With over 330,000 of us signing up, KiwiSaver is one of the country’s safest long-term savings initiatives. Completely voluntary and open to New Zealand citizens under the age of 65, there are many different schemes available, and most offer a range of investment funds you can choose from. However, if you find this is a daunting task, the government will pick a “default” provider on your behalf, or you can stick with the preferred provider your employer uses.

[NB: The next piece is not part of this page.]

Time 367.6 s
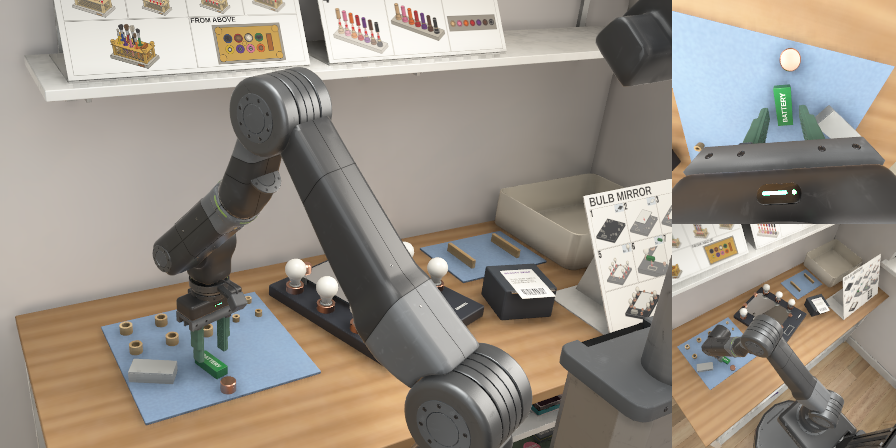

There are two key things to consider when choosing a fund – the associated risk and return of the fund, and the fees it charges. The greater the risks, the higher the return, so go for something you feel comfortable with. Once you are a member, you can change funds at any time and, as long as you have been a member for over five years, you can withdraw all your savings once you turn 65. After three years of contributing to KiwiSaver, you may also be entitled to a first home deposit subsidy of $1000 for each year you’ve been contributing, up to a maximum of $5000 for five years. For more information, go to the Westpac KiwiSaver website.

Top tips for investors

Ready to enter the world of buying and selling? Use this checklist:

  1. Establish a time frame for your investment from the get-go and make sure you stick to it.

  2. Ensure your investment terms are clear and transparent, and you know where your money’s going.

  3. Keep your investments simple and don’t fall for gimmicks.

  4. If you’re confused by something, ask questions, or educate yourself by visiting finance websites.